Let me go over each of them in turn. I don't think any of them will
work, but let me know if you think I made a mistake.

1) The event monitoring via trace_pipe appears to be a mechanism that
is global to the system, so it isn't suitable for an environment where
multiple processes may have sanitizers enabled.

2) This seems to be closest to being feasible, but it looks like there
are a few issues. From reading the perf_event_open man page, the way I
imagined it could work is that we sample the events uaccess_read,
uaccess_write, signal_deliver and sys_enter_rt_sigreturn to a ring
buffer. Then in the syscall wrapper we read the buffer and filter out
the events as you proposed. We do, however, need to be careful to
avoid memory corruption with this approach -- suppose that a signal
comes in while the syscall wrapper is part way through reading the
ring buffer. The syscalls performed by the signal handler may cause
the kernel to overwrite the part of the ring buffer that the syscall
wrapper is currently reading. I think something like this may work to
avoid the overwriting:

// thread local variables:
perf_event_mmap_page *page; // initialized at thread startup
bool in_syscall = false;

long syscall(...) {
  if (in_syscall) {
    // just do the syscall without logging to avoid reentrancy issues
    raw_syscall(...);
  }
  in_syscall = true;
  old_data_head = page->data_head;
  page->data_tail = old_data_head;
  raw_syscall(...);
  new_data_head = page->data_head;
  // read events between old_data_head and new_data_head
  in_syscall = false;
}

With this scheme we end up dropping events from signal handlers in
rare cases. This may be acceptable because the whole scheme is
best-effort anyway. However, if we abnormally return from the syscall
wrapper (exception or longjmp from signal handler), we will be stuck
in the state where logging is disabled, which seems more problematic.

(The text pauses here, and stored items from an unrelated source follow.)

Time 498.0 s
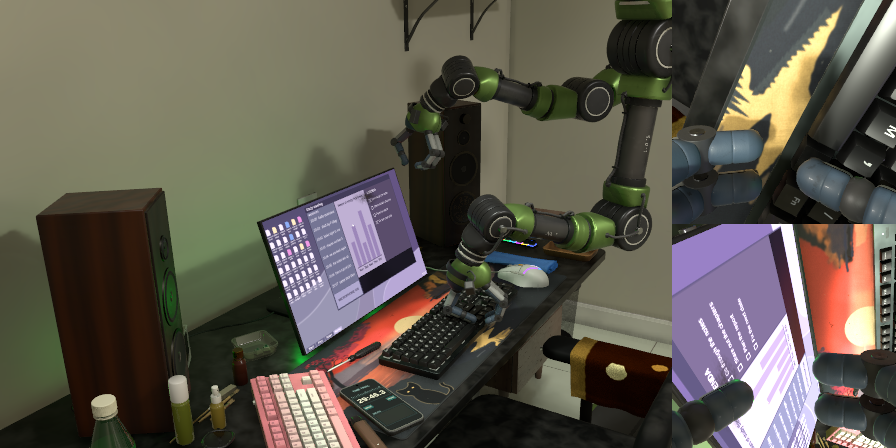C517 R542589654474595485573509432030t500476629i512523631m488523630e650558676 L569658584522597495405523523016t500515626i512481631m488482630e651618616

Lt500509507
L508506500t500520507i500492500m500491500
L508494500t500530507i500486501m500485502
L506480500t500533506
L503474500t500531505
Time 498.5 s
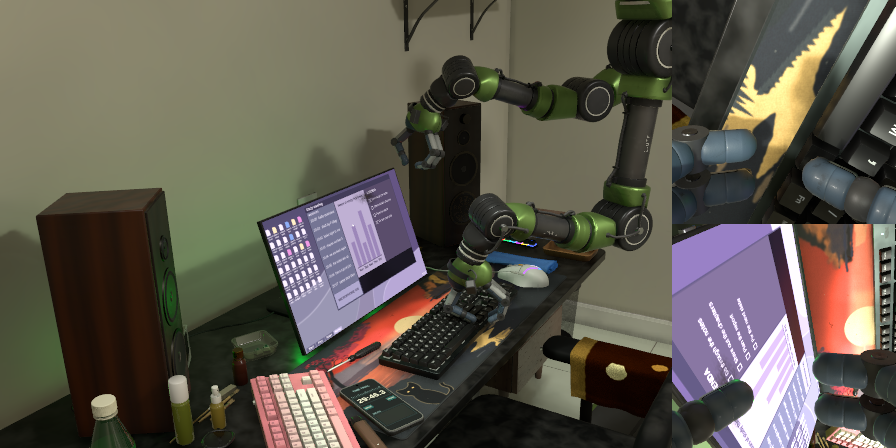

For this to work we will need access to the arguments to the
uaccess_read and uaccess_write events. I couldn't find anything
suitable in the man page, but it does offer this tantalizing snippet:

              PERF_SAMPLE_RAW
                     Records additional data, if applicable.  Usually
returned by tracepoint events.

Maybe the arguments can be accessed via this record? Reading through
the kernel code it looks like *something* is copied in response to
this flag being set, but it is not very clear what. A comment in the
include/uapi/linux/perf_event.h header seems to indicate, however,
that even if the arguments are accessible this way, that isn't part of
the ABI:

         *      #
         *      # The RAW record below is opaque data wrt the ABI
         *      #
         *      # That is, the ABI doesn't make any promises wrt to
         *      # the stability of its content, it may vary depending
         *      # on event, hardware, kernel version and phase of
         *      # the moon.
         *      #
         *      # In other words, PERF_SAMPLE_RAW contents are not an ABI.
         *      #
         *
         *      { u32                   size;
         *        char                  data[size];}&& PERF_SAMPLE_RAW

This would make PERF_SAMPLE_RAW unsuitable for use in sanitizers
because they are generally expected not to break with new kernel
versions.

Another issue is that we need to be able to read the id file from
tracefs in order to issue the perf_event_open() syscall, but there
isn't necessarily a guarantee that tracefs will always be available
given that we will want to use this from almost every process on the
system including init and sandboxed processes. It also looks like the
whole "events" tree of tracefs is restricted to root on at least some
Android devices. There may be other privileges issues that I haven't
run into yet.

3) Installing BPF programs requires additional privileges. As
explained below, this makes it unsuitable for use with sanitizers.

4) I explained why I don't think it will work in the cover letter of
my most recent patch series:

- Tracing would need to be synchronous in order to produce useful
  stack traces. For example this could be achieved using the new SIGTRAP
  on perf events mechanism. However, this would require logging each
  access to the stack (in the form of a sigcontext) and this is more
  likely to overflow the stack due to being much larger than a uaccess
  buffer entry as well as being unbounded, in contrast to the bounded
  buffer size passed to prctl(). An approach based on signal handlers is
  also likely to fall foul of the asynchronous signal issues mentioned
  previously, together with needing sigreturn to be handled specially
  (because it copies a sigcontext from userspace) otherwise we could
  never return from the signal handler. Furthermore, arguments to the
  trace events are not available to SIGTRAP. (This on its own wouldn't
  be insurmountable though -- we could add the arguments as fields
  to siginfo.)

> There are other fancies like BPF which can be used for filtering and
> filling a map with entries.
>
> The only downside is that system configuration restricts access and
> requires certain priviledges. But is that a real problem for the purpose
> at hand, sanitizers and validation tools?
>
> I don't think it is, but you surely can provide more information here.

I'm afraid that it is a problem. We frequently deploy sanitizers in
production-like environments, which means that processes may not only
be running as non-root but may also be sandboxed. For example, a
typical HWASan deployment on an Android device will have HWASan
enabled in almost every process, including untrusted application
processes and sandboxed processes used for parsing untrusted data (and
which are particularly security sensitive).

Furthermore, we plan to use uaccess logging with the ARM Memory
Tagging Extension, which is intended to be deployed to end-user
devices. While opening holes in the sandbox for HWASan may be possible
in some cases (though inadvisable because sanitizers are meant to be
transparent to the program as much as possible, and we don't control
every sandbox used by every Android app), we shouldn't open holes in
the sandbox on end-user devices even if we were able to get every app
with a sandbox to do so as this would increase the risk to end users
(whereas the entire goal of deploying this is to *reduce* the risk).

Peter